Это обстоятельство позднее спасло его от крупных неприятностей: когда в 1914 г., после объявления Германией войны России, он оказался на вражеской территории, то благодаря своему виртуозному владению немецким не был распознан как подданный Российской империи, сумел пересечь всю Германию и выбраться на Родину. Но сам он гораздо более немецкого любил французский, которым также с самых ранних лет владел с абсолютной свободой. В больнице он мне читал на память на протяжении часа — иногда более — стихотворения по-французски, чаще всего отрывки из особенно любимого им «Сирано де Бержерака» Ростана. Французскую землю он также изъездил вдоль и поперек.
Я хочу подчеркнуть, что у него было не формальное, «академическое» знание языков, присущее многим образованным людям. А. Л. знал другие языки в подобном «просветительском» плане (из современных — английский и итальянский, из древних — латынь, греческий и древнееврейский). В его плоть и кровь вошли элементы европейской культуры, которые проявлялись не открыто, не подчеркнуто, но в психологических нюансах, в характерном строе ассоциаций, в знании множества деталей европейского быта, не доступного тем, кто знаком с Западной Европой только по литературе или туристским поездкам.
Замечу, кстати, что и во внешней манере поведения у А. Л. господствовал автоматизм воспитанности, очень выделяя его (на мой взгляд — выгодно) на фоне многих, с кем приходится сегодня общаться, в том числе и в академической среде. Западноевропейское начало было А. Л. очень близко. Может быть, поэтому он не смог при всей своей широте понять и принять «американский образ жизни» (о чем неоднократно говорил).
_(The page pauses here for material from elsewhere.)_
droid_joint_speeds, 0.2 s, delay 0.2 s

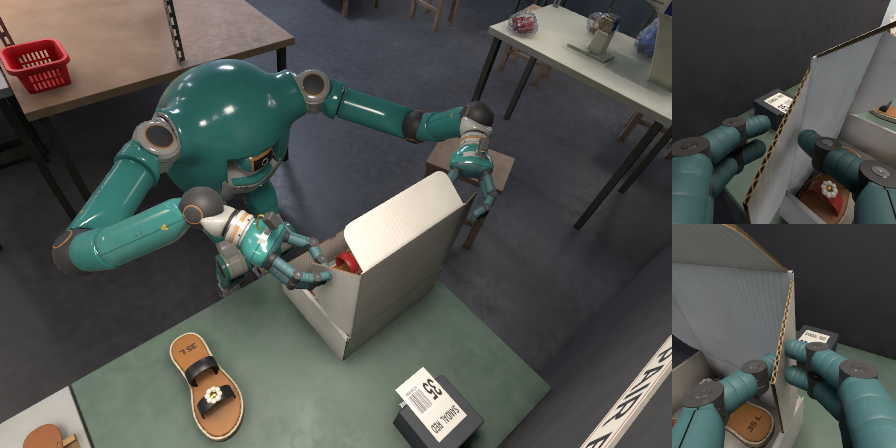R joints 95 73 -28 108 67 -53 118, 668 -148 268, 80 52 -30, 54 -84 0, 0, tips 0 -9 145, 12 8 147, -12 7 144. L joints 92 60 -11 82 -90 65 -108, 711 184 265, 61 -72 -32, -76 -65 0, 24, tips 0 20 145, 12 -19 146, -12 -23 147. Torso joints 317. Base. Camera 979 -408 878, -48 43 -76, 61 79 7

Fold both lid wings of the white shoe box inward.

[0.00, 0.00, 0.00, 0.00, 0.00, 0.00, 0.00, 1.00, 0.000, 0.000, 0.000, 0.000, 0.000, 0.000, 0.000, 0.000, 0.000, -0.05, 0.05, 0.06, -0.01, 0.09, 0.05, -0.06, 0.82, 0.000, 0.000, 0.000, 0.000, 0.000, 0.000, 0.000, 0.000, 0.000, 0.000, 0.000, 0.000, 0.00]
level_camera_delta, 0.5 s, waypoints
Александр Львович вобрал в себя такой огромный жизненный опыт, он являл собой столь богатый сплав душевных качеств и талантов, что мне не под силу нарисовать его целостный портрет. При всем нашем тесном общении в последние три года его жизни — в годы, совпавшие с большой внутренней потребностью А. Л. говорить о себе откровенно и подробно, — я не могла отделаться от чувства, что знаю о нем очень немного, что за каждым открывающимся мне слоем его личности таилось еще много незатронутых пластов.
Еще об одной из сторон его личности мне хочется здесь сказать. Я имею в виду его способность притягивать к себе людей. Когда я познакомилась с А. Л., в нем не оставалось прежней внешней привлекательности (хороши были только его руки редкой, бросающейся в глаза красоты, которые говорили о ярко выраженных эстетических наклонностях[79]). Не обладал он и тем внешним обаянием, которое мгновенно покоряет каждого.
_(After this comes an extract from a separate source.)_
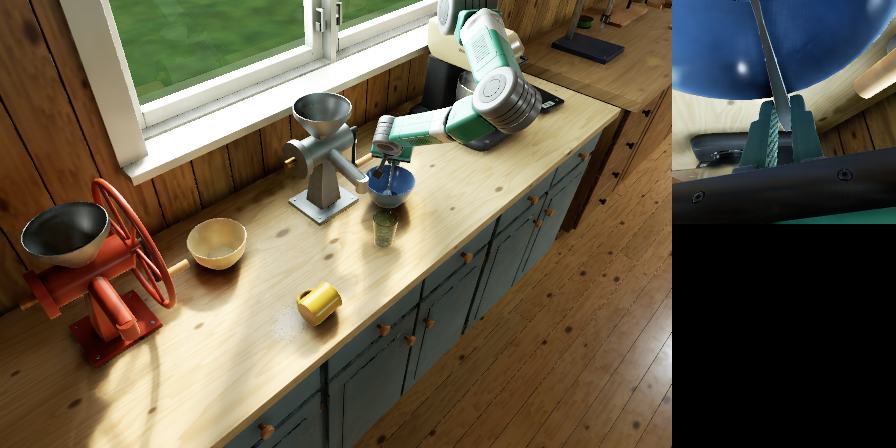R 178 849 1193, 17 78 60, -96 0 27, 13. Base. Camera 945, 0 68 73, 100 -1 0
У меня нет причин думать, что А. Л. был более альтруистичен, чем большинство людей, а его огромная самоуверенность и абсолютное отсутствие уступчивости были видны невооруженным глазом. И тем не менее в больнице я была свидетелем того, как к нему тянулись все: больные из соседних палат, врачи, медицинские сестры, санитарки, официантки, навещавшие его коллеги, ученики, сотрудники, не говоря о бесчисленных друзьях, со многими из которых он сохранял близкие отношения со времен юности. Позднее я встречала холодных людей, которые по отношению к А. Л. «зажигались» непривычной для них нежностью. Я знала болезненно стеснительных людей, терявших при контакте с ним свою застенчивость. Его обожали дети. Возможно, его собственный интерес к людям (он внимательно присматривался к каждому, кого встречал) вызывал такую реакцию.